Contextual Video Learning

Inspiration Traditional language learning often suffers from a core weakness: rote memorization of vocabulary without context. Learners forget quickly and struggle to apply words in real-life communication. While learning through movies or real-life videos is highly effective, the process of finding the exact video segment containing the target vocabulary is incredibly time-consuming. Drawing from practical teaching experiences, we wanted to fully automate this process using AI, transforming any video into an interactive language lab where learners can immerse themselves in the language and practice accurate pronunciation.

What it does Contextual Video Learning is a comprehensive language learning web application:

Smart Video Processing: Users upload videos, and the AI automatically extracts the audio, transcribes the speech, and generates subtitles with millisecond-accurate timestamps.

Contextual Search: Search for any vocabulary word, and the system instantly retrieves and plays the exact video segment containing that word, helping learners understand how it's used in real contexts.

Interactive Player: The video player synchronizes with the subtitles, allowing users to loop short segments for dictation and shadowing practice.

AI Speaking Assessment: Integrates TOEIC-standard speaking practice. Users record themselves reading a passage or answering AI-generated questions, and the system provides detailed scoring based on Pronunciation, Fluency, Vocabulary, and Grammar.

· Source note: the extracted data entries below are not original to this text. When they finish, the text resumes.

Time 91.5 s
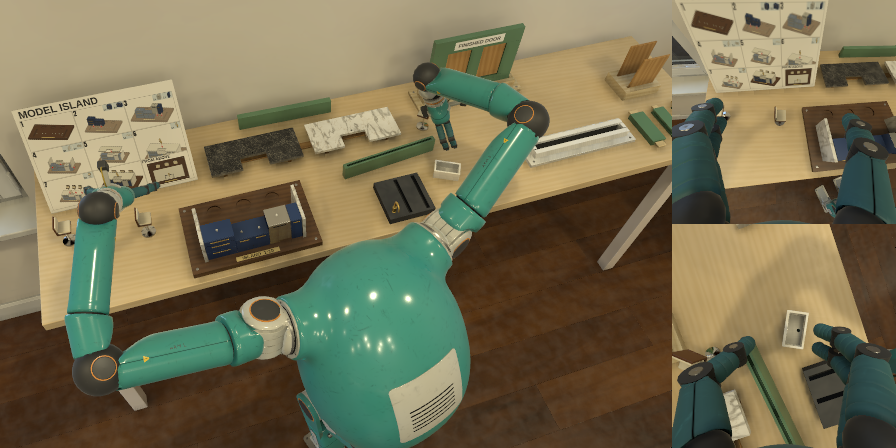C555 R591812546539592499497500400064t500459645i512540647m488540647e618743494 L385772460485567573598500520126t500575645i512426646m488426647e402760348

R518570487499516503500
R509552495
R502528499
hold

How we built it The system is designed with a robust architecture to ensure high performance and stability:

Frontend: Built with Next.js (React), TypeScript, and Tailwind CSS for a smooth interactive interface. The AudioRecorder component utilizes the MediaRecorder API for direct browser recording.

Backend: Developed using FastAPI (Python) with an asynchronous database, aiosqlite.

AI & Data Pipeline: * Powered by OpenAI Whisper for highly accurate Speech-to-Text.

Integrated FFmpeg to preprocess media files (extracting audio from video, compressing to 16kHz .wav format) to optimize RAM/VRAM usage.

Integrated LLMs acting as TOEIC examiners for scoring.

Asynchronous Processing: Completely decoupled the heavy AI processing pipeline from the web server using a Message Queue with Celery and Redis.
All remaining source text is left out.